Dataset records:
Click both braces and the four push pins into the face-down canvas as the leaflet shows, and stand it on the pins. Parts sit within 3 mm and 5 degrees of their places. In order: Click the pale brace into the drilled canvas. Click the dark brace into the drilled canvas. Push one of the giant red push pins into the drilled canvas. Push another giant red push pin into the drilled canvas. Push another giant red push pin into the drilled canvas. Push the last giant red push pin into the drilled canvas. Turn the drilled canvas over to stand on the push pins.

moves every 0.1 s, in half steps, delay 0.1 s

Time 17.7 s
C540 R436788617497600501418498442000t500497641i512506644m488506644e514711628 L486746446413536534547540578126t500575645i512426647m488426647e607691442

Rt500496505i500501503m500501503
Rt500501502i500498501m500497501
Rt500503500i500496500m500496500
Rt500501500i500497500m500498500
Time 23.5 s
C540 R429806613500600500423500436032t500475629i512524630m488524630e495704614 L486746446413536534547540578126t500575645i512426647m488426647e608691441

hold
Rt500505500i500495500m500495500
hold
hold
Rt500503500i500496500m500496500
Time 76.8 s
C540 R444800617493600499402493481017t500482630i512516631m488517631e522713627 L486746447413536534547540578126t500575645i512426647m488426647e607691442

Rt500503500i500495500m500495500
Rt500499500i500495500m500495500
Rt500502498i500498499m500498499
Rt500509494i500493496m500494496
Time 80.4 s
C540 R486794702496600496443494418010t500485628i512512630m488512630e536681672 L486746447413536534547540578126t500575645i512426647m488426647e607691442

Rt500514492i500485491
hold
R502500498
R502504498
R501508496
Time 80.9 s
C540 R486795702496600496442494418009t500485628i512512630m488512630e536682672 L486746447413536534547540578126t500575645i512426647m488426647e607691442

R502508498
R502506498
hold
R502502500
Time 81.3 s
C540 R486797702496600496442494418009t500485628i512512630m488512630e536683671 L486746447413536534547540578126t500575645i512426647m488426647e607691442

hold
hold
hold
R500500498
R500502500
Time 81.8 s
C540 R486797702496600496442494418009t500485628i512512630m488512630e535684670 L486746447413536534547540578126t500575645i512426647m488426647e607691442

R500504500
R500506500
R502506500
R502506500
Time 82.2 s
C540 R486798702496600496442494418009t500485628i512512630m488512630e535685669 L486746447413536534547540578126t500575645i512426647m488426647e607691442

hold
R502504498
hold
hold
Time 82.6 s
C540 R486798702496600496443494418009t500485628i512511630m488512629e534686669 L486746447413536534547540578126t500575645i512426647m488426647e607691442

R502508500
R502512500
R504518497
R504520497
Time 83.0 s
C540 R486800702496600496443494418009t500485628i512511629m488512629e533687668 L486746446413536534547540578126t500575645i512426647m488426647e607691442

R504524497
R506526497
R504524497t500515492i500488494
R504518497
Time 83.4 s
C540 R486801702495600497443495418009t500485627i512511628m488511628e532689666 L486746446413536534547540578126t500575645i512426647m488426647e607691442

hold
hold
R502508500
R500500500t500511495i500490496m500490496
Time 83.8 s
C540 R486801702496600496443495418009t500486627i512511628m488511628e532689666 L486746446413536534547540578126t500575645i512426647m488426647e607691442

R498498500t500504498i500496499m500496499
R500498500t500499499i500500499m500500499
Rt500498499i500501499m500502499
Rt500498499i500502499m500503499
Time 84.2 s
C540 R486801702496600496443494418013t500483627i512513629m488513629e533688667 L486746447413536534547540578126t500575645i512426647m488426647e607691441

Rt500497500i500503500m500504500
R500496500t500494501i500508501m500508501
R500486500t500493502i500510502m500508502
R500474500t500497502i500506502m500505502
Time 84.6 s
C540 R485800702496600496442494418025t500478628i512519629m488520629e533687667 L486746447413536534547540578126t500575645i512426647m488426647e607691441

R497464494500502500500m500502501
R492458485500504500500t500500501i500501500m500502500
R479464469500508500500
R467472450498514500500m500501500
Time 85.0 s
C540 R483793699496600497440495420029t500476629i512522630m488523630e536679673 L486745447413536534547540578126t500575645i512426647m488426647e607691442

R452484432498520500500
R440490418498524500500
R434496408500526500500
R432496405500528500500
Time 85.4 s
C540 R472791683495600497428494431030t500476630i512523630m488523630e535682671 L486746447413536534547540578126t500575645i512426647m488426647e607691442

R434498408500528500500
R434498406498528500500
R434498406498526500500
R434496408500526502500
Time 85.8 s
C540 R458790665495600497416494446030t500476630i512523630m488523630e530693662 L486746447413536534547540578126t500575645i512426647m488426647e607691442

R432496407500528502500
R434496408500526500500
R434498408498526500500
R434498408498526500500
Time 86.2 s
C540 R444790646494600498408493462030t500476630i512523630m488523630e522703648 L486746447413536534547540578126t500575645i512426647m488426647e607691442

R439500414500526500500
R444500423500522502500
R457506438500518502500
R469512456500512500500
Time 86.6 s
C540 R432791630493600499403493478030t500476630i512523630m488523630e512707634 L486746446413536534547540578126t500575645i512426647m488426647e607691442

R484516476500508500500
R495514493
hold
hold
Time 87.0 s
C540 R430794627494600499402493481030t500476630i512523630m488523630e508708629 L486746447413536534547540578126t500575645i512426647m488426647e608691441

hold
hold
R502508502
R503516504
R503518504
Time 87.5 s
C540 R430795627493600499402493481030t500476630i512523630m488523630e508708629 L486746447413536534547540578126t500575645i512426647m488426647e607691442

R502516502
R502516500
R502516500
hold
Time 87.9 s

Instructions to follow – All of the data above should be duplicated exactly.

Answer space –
Click both braces and the four push pins into the face-down canvas as the leaflet shows, and stand it on the pins. Parts sit within 3 mm and 5 degrees of their places. In order: Click the pale brace into the drilled canvas. Click the dark brace into the drilled canvas. Push one of the giant red push pins into the drilled canvas. Push another giant red push pin into the drilled canvas. Push another giant red push pin into the drilled canvas. Push the last giant red push pin into the drilled canvas. Turn the drilled canvas over to stand on the push pins.

moves every 0.1 s, in half steps, delay 0.1 s

Time 17.7 s
C540 R436788617497600501418498442000t500497641i512506644m488506644e514711628 L486746446413536534547540578126t500575645i512426647m488426647e607691442

Rt500496505i500501503m500501503
Rt500501502i500498501m500497501
Rt500503500i500496500m500496500
Rt500501500i500497500m500498500
Time 23.5 s
C540 R429806613500600500423500436032t500475629i512524630m488524630e495704614 L486746446413536534547540578126t500575645i512426647m488426647e608691441

hold
Rt500505500i500495500m500495500
hold
hold
Rt500503500i500496500m500496500
Time 76.8 s
C540 R444800617493600499402493481017t500482630i512516631m488517631e522713627 L486746447413536534547540578126t500575645i512426647m488426647e607691442

Rt500503500i500495500m500495500
Rt500499500i500495500m500495500
Rt500502498i500498499m500498499
Rt500509494i500493496m500494496
Time 80.4 s
C540 R486794702496600496443494418010t500485628i512512630m488512630e536681672 L486746447413536534547540578126t500575645i512426647m488426647e607691442

Rt500514492i500485491
hold
R502500498
R502504498
R501508496
Time 80.9 s
C540 R486795702496600496442494418009t500485628i512512630m488512630e536682672 L486746447413536534547540578126t500575645i512426647m488426647e607691442

R502508498
R502506498
hold
R502502500
Time 81.3 s
C540 R486797702496600496442494418009t500485628i512512630m488512630e536683671 L486746447413536534547540578126t500575645i512426647m488426647e607691442

hold
hold
hold
R500500498
R500502500
Time 81.8 s
C540 R486797702496600496442494418009t500485628i512512630m488512630e535684670 L486746447413536534547540578126t500575645i512426647m488426647e607691442

R500504500
R500506500
R502506500
R502506500
Time 82.2 s
C540 R486798702496600496442494418009t500485628i512512630m488512630e535685669 L486746447413536534547540578126t500575645i512426647m488426647e607691442

hold
R502504498
hold
hold
Time 82.6 s
C540 R486798702496600496443494418009t500485628i512511630m488512629e534686669 L486746447413536534547540578126t500575645i512426647m488426647e607691442

R502508500
R502512500
R504518497
R504520497
Time 83.0 s
C540 R486800702496600496443494418009t500485628i512511629m488512629e533687668 L486746446413536534547540578126t500575645i512426647m488426647e607691442

R504524497
R506526497
R504524497t500515492i500488494
R504518497
Time 83.4 s
C540 R486801702495600497443495418009t500485627i512511628m488511628e532689666 L486746446413536534547540578126t500575645i512426647m488426647e607691442

hold
hold
R502508500
R500500500t500511495i500490496m500490496
Time 83.8 s
C540 R486801702496600496443495418009t500486627i512511628m488511628e532689666 L486746446413536534547540578126t500575645i512426647m488426647e607691442

R498498500t500504498i500496499m500496499
R500498500t500499499i500500499m500500499
Rt500498499i500501499m500502499
Rt500498499i500502499m500503499
Time 84.2 s
C540 R486801702496600496443494418013t500483627i512513629m488513629e533688667 L486746447413536534547540578126t500575645i512426647m488426647e607691441

Rt500497500i500503500m500504500
R500496500t500494501i500508501m500508501
R500486500t500493502i500510502m500508502
R500474500t500497502i500506502m500505502
Time 84.6 s
C540 R485800702496600496442494418025t500478628i512519629m488520629e533687667 L486746447413536534547540578126t500575645i512426647m488426647e607691441

R497464494500502500500m500502501
R492458485500504500500t500500501i500501500m500502500
R479464469500508500500
R467472450498514500500m500501500
Time 85.0 s
C540 R483793699496600497440495420029t500476629i512522630m488523630e536679673 L486745447413536534547540578126t500575645i512426647m488426647e607691442

R452484432498520500500
R440490418498524500500
R434496408500526500500
R432496405500528500500
Time 85.4 s
C540 R472791683495600497428494431030t500476630i512523630m488523630e535682671 L486746447413536534547540578126t500575645i512426647m488426647e607691442

R434498408500528500500
R434498406498528500500
R434498406498526500500
R434496408500526502500
Time 85.8 s
C540 R458790665495600497416494446030t500476630i512523630m488523630e530693662 L486746447413536534547540578126t500575645i512426647m488426647e607691442

R432496407500528502500
R434496408500526500500
R434498408498526500500
R434498408498526500500
Time 86.2 s
C540 R444790646494600498408493462030t500476630i512523630m488523630e522703648 L486746447413536534547540578126t500575645i512426647m488426647e607691442

R439500414500526500500
R444500423500522502500
R457506438500518502500
R469512456500512500500
Time 86.6 s
C540 R432791630493600499403493478030t500476630i512523630m488523630e512707634 L486746446413536534547540578126t500575645i512426647m488426647e607691442

R484516476500508500500
R495514493
hold
hold
Time 87.0 s
C540 R430794627494600499402493481030t500476630i512523630m488523630e508708629 L486746447413536534547540578126t500575645i512426647m488426647e608691441

hold
hold
R502508502
R503516504
R503518504
Time 87.5 s
C540 R430795627493600499402493481030t500476630i512523630m488523630e508708629 L486746447413536534547540578126t500575645i512426647m488426647e607691442

R502516502
R502516500
R502516500
hold
Time 87.9 s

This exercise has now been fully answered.